Hedge funds may post their worst month in at least five years after bets on financial stocks and crude oil backfired.
Hedge Fund Research Inc.'s Global Hedge Fund Index of more than 55 funds slid 3.2 percent through July 24, heading for the biggest monthly drop since the measure started in 2003.
Wagers on a decline in financial stocks and homebuilders, one of the most popular, soured after Fannie Mae and Freddie Mac shares more than doubled in the six trading days to July 23. Bullish bets on crude oil turned to a loss as oil slid 15 percent from a record $145.29 a barrel on July 3 after doubling in a year.
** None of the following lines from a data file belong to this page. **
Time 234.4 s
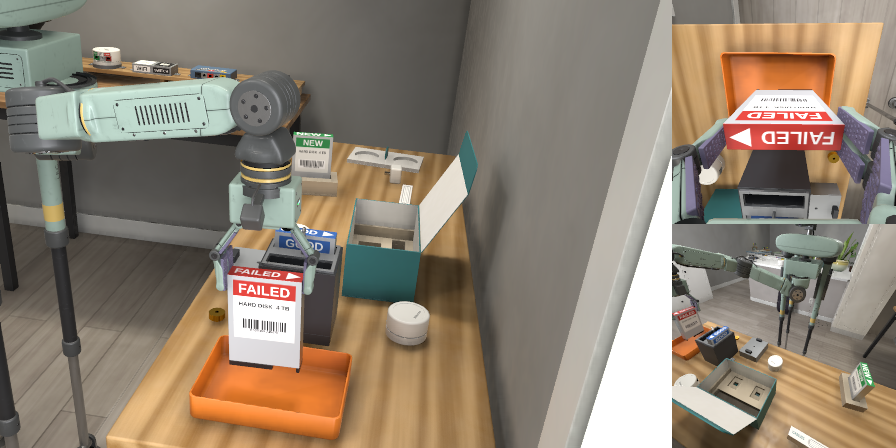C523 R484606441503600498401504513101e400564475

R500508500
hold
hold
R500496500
``You have to believe that everyone had the same trade on,'' said Paul Meader, co-managing director of Corazon Capital Management, a Guernsey, Channel Islands-based manager with about $1.2 billion, mostly invested in hedge funds. ``There will be a lot of people hurting and licking their wounds with a tough July to report to their clients.''
Short selling of Fannie Mae and Freddie Mac jumped in the first two weeks of July as the stocks fell on concern that shareholders would be wiped out even if the government bailed out the entities. Instead, the shares doubled in six trading days, catching out investors who shorted the stock, selling borrowed shares in anticipation of buying them back at a cheaper price.